Haruaki reconvenes with Chiemi and realizes that she also remembers each time loop. Together, they make numerous attempts to escape the mists and change the events of the Feast, but they remain trapped. Haruaki returns to a number of key points in previous Feasts to speak with other villagers, and begins to understand the truth: the Feast is a man-made game devised by the Miguruma clan, a powerful family in the neighboring village of Fujiyoshi. The Migurumas would ostracize certain people and send them to live in Yasumizu, and fabricated their legends and culture to keep the villagers dedicated to purging yomibito.

Haruaki visits the sheep once more, and asks to be sent back as far as possible. Armed with his knowledge, he returns to Yasumizu and poses as a god, asking the villagers to stop the Feast, and restoring their faith in Mujina. He confronts Rikako, the dreamer responsible for looping time. She reveals that she wanted all the villagers to die in the Feast to revive the Tsuchigumo of Dreams, the being that appeared after Haruaki won the Feast as a wolf. With her plans thwarted, Rikako discovers she can no longer reset time with her death. Lastly, Haruaki confronts the Migurumas and puts an end to their control over Yasumizu.

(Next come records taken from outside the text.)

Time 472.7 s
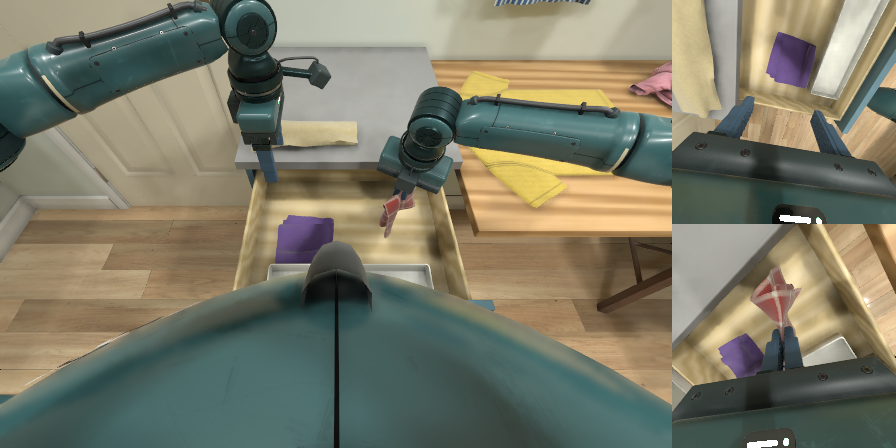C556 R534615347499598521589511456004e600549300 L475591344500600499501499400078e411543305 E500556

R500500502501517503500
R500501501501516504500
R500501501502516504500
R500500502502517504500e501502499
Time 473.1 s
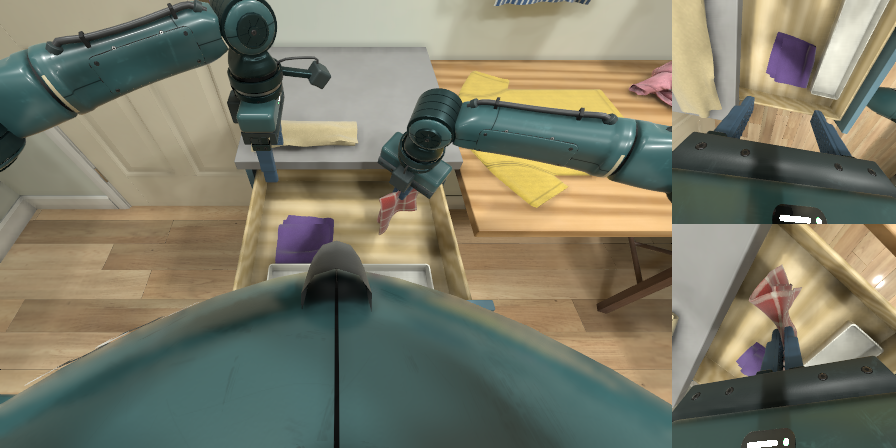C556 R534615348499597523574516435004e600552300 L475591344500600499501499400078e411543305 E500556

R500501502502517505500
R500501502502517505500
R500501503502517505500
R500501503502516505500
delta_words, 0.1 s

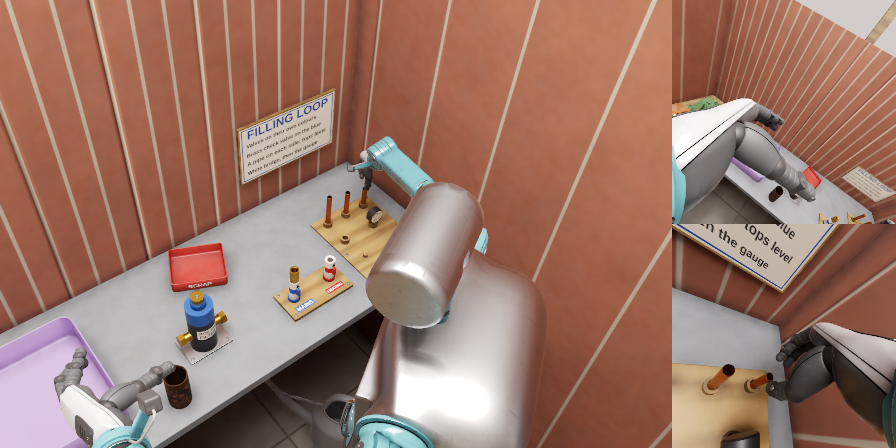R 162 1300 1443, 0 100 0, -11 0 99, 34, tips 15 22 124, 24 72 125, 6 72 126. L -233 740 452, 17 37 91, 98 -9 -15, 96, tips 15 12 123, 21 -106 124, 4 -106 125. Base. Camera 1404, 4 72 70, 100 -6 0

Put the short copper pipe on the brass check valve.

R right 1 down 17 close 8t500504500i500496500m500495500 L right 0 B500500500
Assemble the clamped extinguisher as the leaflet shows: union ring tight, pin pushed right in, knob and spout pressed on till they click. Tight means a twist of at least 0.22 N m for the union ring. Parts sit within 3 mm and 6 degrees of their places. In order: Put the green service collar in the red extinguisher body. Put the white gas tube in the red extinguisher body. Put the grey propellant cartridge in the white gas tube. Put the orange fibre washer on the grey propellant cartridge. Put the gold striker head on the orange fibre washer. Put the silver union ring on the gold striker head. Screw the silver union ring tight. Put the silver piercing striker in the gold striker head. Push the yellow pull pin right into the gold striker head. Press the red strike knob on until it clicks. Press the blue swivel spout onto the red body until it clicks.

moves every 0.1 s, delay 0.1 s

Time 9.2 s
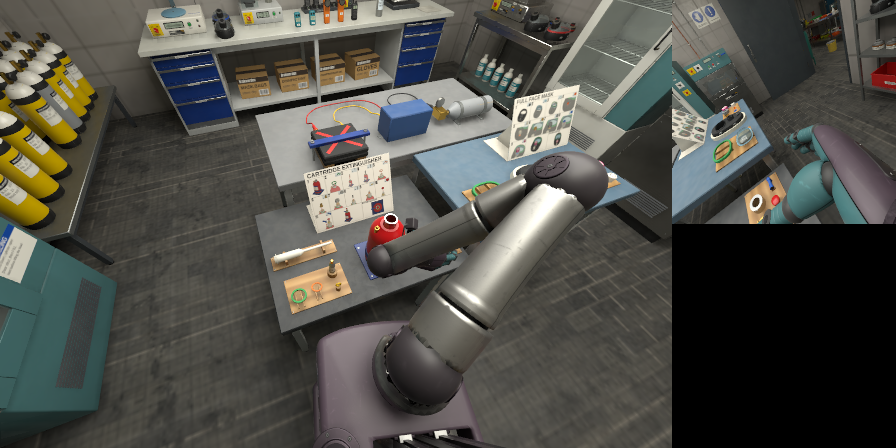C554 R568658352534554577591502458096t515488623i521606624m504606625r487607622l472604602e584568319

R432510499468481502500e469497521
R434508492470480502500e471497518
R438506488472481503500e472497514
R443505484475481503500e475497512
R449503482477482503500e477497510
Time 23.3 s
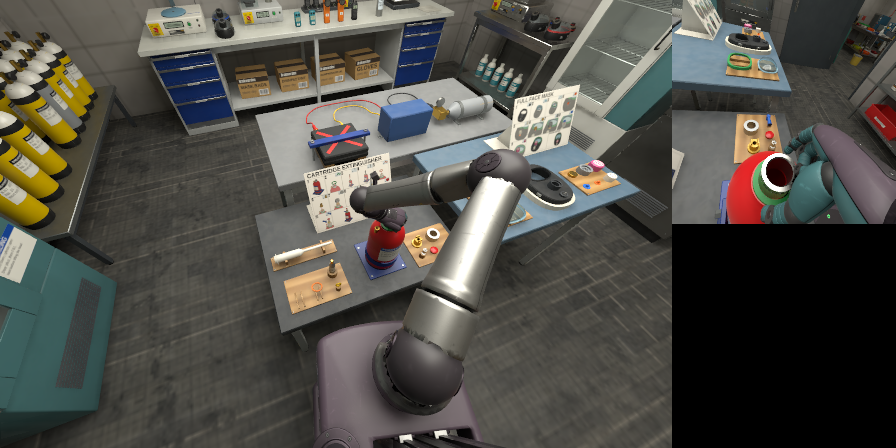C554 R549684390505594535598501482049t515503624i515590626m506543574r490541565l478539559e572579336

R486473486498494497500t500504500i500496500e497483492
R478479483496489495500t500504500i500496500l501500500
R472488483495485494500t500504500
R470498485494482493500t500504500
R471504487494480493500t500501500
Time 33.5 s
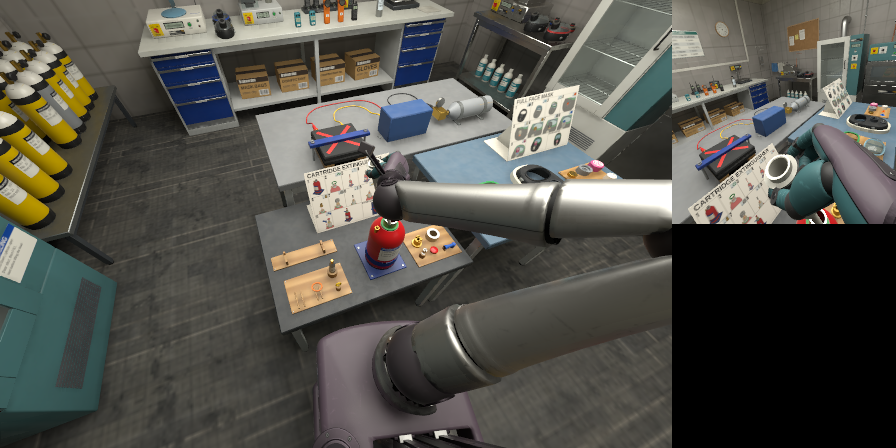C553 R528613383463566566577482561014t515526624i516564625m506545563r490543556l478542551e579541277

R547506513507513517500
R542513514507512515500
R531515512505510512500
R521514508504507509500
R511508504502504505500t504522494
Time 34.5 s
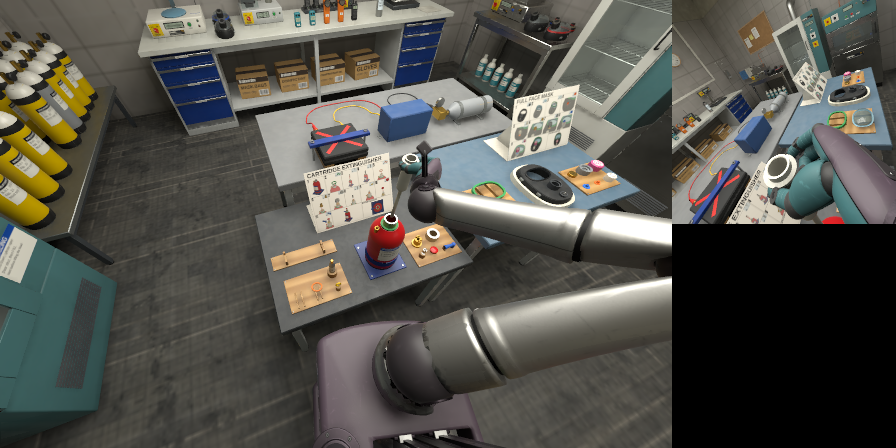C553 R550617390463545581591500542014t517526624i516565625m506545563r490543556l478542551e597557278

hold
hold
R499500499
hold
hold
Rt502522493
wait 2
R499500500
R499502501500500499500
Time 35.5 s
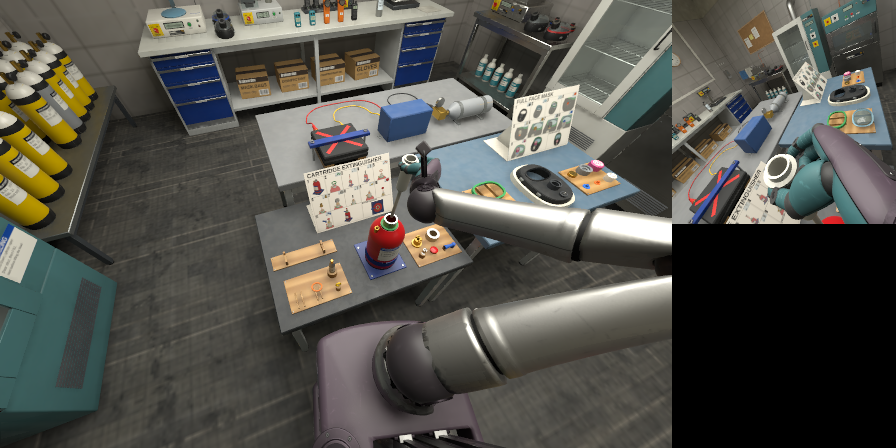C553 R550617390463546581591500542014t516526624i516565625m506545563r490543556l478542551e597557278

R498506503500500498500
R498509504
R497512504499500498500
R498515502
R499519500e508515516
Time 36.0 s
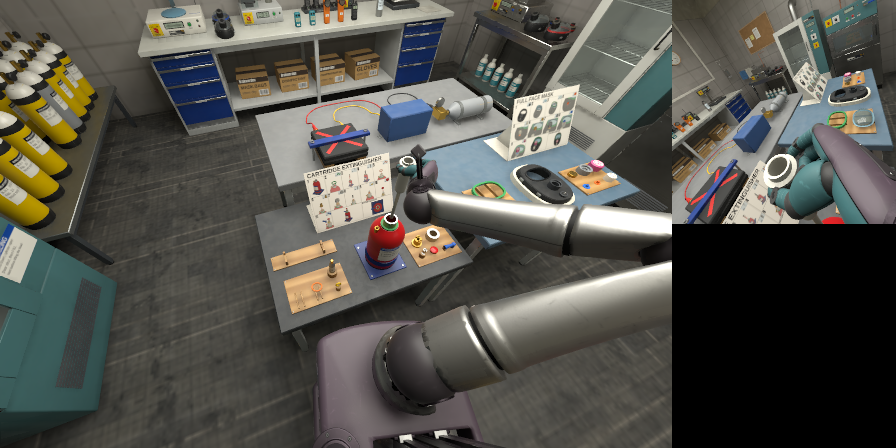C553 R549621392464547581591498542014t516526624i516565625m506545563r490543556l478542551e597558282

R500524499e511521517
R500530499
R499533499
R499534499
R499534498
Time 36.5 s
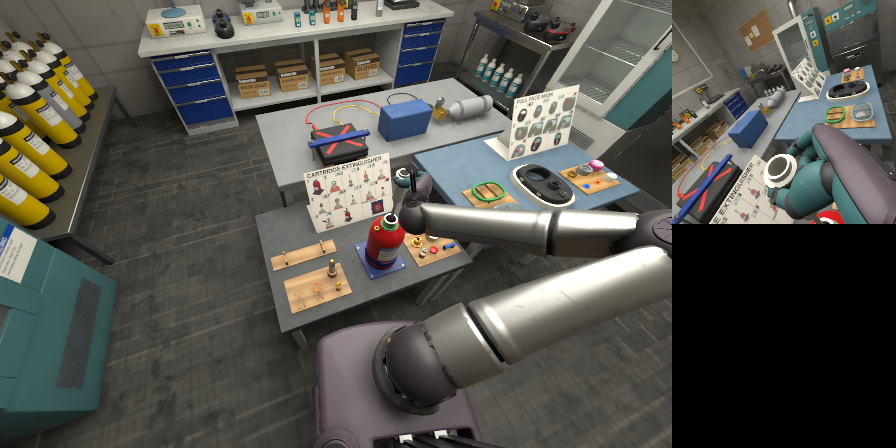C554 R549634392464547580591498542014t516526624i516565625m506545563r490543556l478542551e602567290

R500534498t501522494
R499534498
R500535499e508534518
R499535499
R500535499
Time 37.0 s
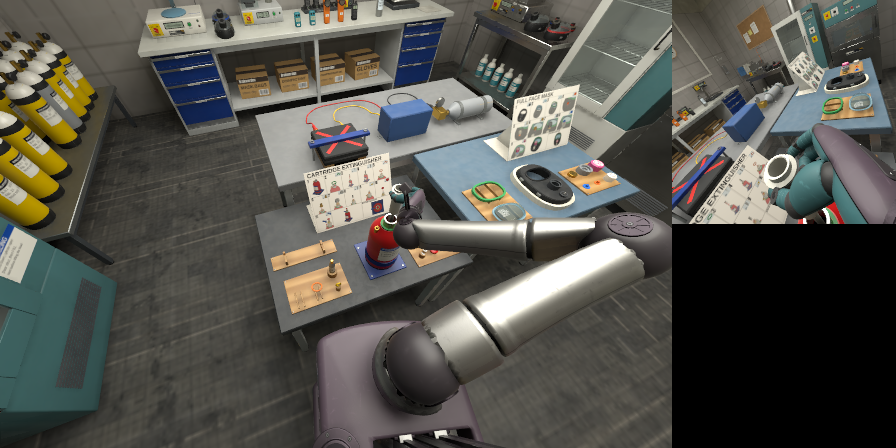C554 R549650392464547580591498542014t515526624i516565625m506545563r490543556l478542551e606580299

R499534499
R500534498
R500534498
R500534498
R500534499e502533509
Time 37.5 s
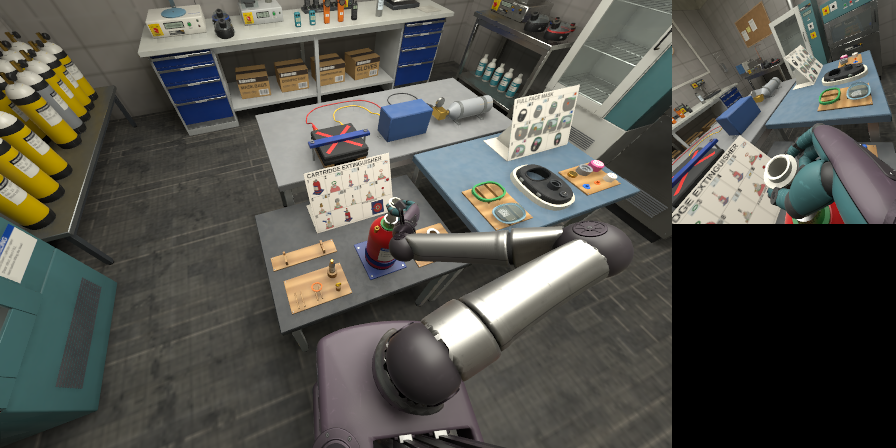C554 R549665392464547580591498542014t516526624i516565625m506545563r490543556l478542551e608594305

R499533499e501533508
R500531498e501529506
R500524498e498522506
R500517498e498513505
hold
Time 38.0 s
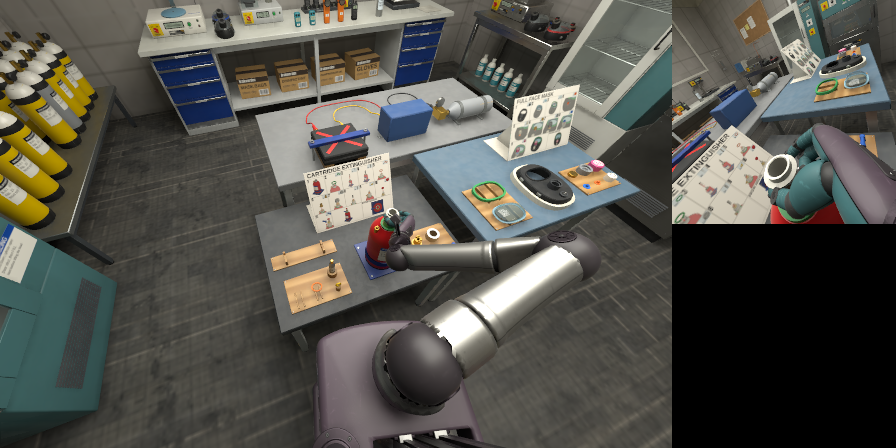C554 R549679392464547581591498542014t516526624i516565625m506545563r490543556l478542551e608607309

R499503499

Haruaki leaves Yasumizu and returns to his normal life, considering the events in Yasumizu to be a dream. However, he is later visited by Chiemi, who asks him to take her out on the bike ride he promised her when they first met. Haruaki agrees, and they set out on their trip.

==Music==
SweepRecord released an Original Soundtrack CD in late 2018.

==Reception==

Raging Loop was well received by critics, according to the review aggregator Metacritic.

Aggregate score
| Aggregator | Score |
|---|---|
| Metacritic | 79/100 |

Review scores
| Publication | Score |
|---|---|
| Famitsu | 8/8/8/8 |
| Nintendo Life | 5/10 |
| Digitally Downloaded | 4.5/5 |
| Gamereactor | 7/10 |
| MeriStation | 7.8/10 |

==Adaptations==

A "Perfect Book" (完全読本) was published on March 30, 2018.

===Manga===
A 128-page manga anthology was published on April 12, 2019.

===Novelization===
A 7-volume novelization by the original author was released from April 15, 2019 to October 15, 2019.